Durante il tradizionale incontro con i media di fine anno, tenutosi ad Adelboden (BE), il ministro UDC si è detto contento di aver assicurato una certa solidità finanziaria all'esercito, anche se nel corso del suo settennato non sono mancati i momenti difficili, come il "no" popolare all'acquisto dei nuovi caccia da combattimento.

Il fatto che l'esercito disponga ora di più mezzi rispetto a qualche anno fa è secondo Maurer un grande successo. "Per i prossimi anni il bilancio della truppa non rischia più di finire a scadenze regolari sotto il tiro del Parlamento", ha dichiarato .

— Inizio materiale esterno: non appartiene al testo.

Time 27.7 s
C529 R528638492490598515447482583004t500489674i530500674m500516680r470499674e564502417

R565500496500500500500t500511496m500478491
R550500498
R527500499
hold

L'esercito può infatti ora pianificare per un periodo di 4 anni, sapendo di poter contare su un credito di 20 miliardi per questo lasso di tempo. "Abbiamo dovuto lottare per giungere a questo risultato", ha affermato ai giornalisti giunti nella località turistica dell'Oberland bernese.

In un primo momento, il Consiglio federale aveva proposto un tetto inferiore ai 5 miliardi l'anno, ma grazie al sostegno del Parlamento è stato possibile alzare il limite di spesa.

La maggior sconfitta per il consigliere federale UDC, che lascerà a fine anno il suo posto al consigliere federale eletto UDC Guy Parmelin, è stato il no alle urne al nuovo jet da combattimento Gripen.

Un dossier, ha tenuto a precisare Maurer, ereditato dal suo predecessore (Samuel Schmid, il cui nome non è stato mai pronunciato, rappresentante democentrista nell'esecutivo, poco in sintonia con i vertici del partito, n.d.r).

Il progetto è partito nel 2004 e fin da subito i costi sono stati stimati troppo al ribasso, ha precisato Maurer. Dai due miliardi iniziali si è infatti saliti a 3,5-5,5 miliardi. "Per questo ho allontanato il capo dell'armamento", ha aggiunto.

In generale, al momento di subentrare a Schmid nel 2009, il DDPS si trovava in pessimo stato. La logistica non funzionava e la truppa non era equipaggiata completamente: insomma, mancava una guida. "Una situazione drammatica e pericolosa per l'esercito", ha spiegato.

Al momento, invece, lo stato della truppa è buono. Anche se è spesso stato deriso per aver detto di volere il miglior esercito del mondo, Maurer ha difeso questa sua visione: nella politica di sicurezza non conto arrivare piazzati, ma vincere.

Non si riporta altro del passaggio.